The following question arose in a course for pre-service and in-service elementary school teachers:

For what $N \in \mathbb{N}$ is it the case that the number of $N$'s factors is $1 + \sqrt{N}$?

The initial observations were that this holds for $N = 4$ and $N = 16$, with $1 + \sqrt{4} = 3$ and $1 + \sqrt{16} = 5$ factors, respectively. (The factors of $4: 1, 2, 4$; the factors of $16: 1, 2, 4, 8, 16$.)

Noting $\sqrt{N} \in \mathbb{N}$ requires all primes in the prime factorization of $N$ to be raised to even powers, I tried a few individual cases using the standard technique for enumerating the number of factors.

For example:

If we have a prime squared $N = p^2$, then the number of factors is $2+1 = 3$.

Moreover, $1 + \sqrt{N} = 1 + p$. We now seek a prime $p$ for which $1 + p = 3$; so $p=2$ is the unique solution. In a similar vein, consider $p^4$ has $4+1 = 5$ factors, and square root $p^2$; so we need a prime $p$ for which $1+p^2 = 5$. Again $p = 2$ works, so we recover the aforementioned cases $4$ and $16$ that were initially found by just exploring.

I checked a few more examples, but did not find any other $N$ that worked.

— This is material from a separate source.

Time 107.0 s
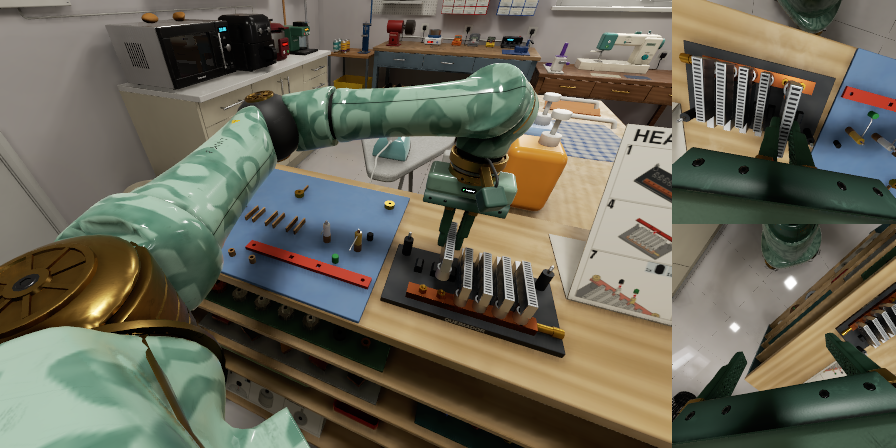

An example that did not work: Consider the product of distinct primes squared $N = p^2 q^2$. Then the number of factors is $(2+1)(2+1) = 9$, and $1 + \sqrt{N} = 1 + pq$. We now seek distinct primes $p$ and $q$ for which we have $1 + pq = 9$, i.e., $pq = 8$; but no such primes exist, since $8 = 2^3$. So there is no admissible $N$ with this multiplicative structure.

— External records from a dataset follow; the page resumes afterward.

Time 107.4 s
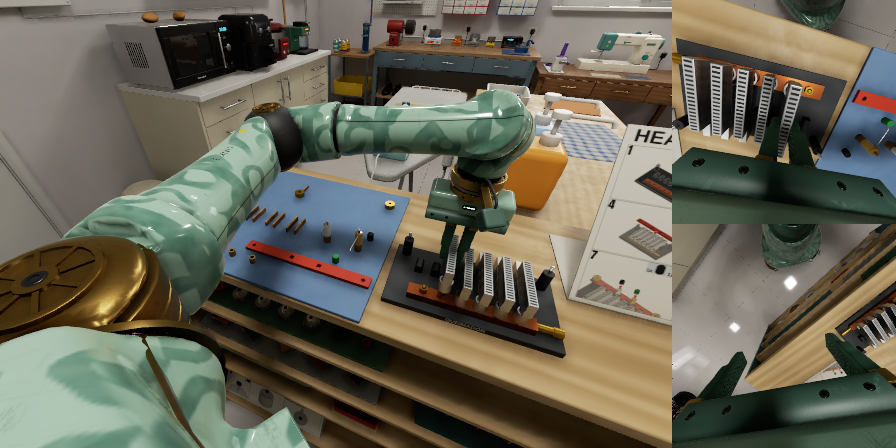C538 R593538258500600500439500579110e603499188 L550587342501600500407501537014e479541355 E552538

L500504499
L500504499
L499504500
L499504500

One can work out other, individual examples with reasonable celerity: $p^2 q^4$ has $15$ factors, and equating this to one plus its square root gives $pq^2 = 14$; again, no distinct primes $p$ and $q$ exist to satisfy this condition, since $14 = 2 \cdot 7$.

I imagine there is a reasonably short (and totally elementary - even if not in the sense of "elementary school") approach to this problem in generality. I expect that there are no solutions other than $4$ and $16$, but do not see a quick way to argue as much.

For the sake of clarity, here is the question stated again:

For what $N \in \mathbb{N}$ is it the case that the number of $N$'s factors is $1 + \sqrt{N}$?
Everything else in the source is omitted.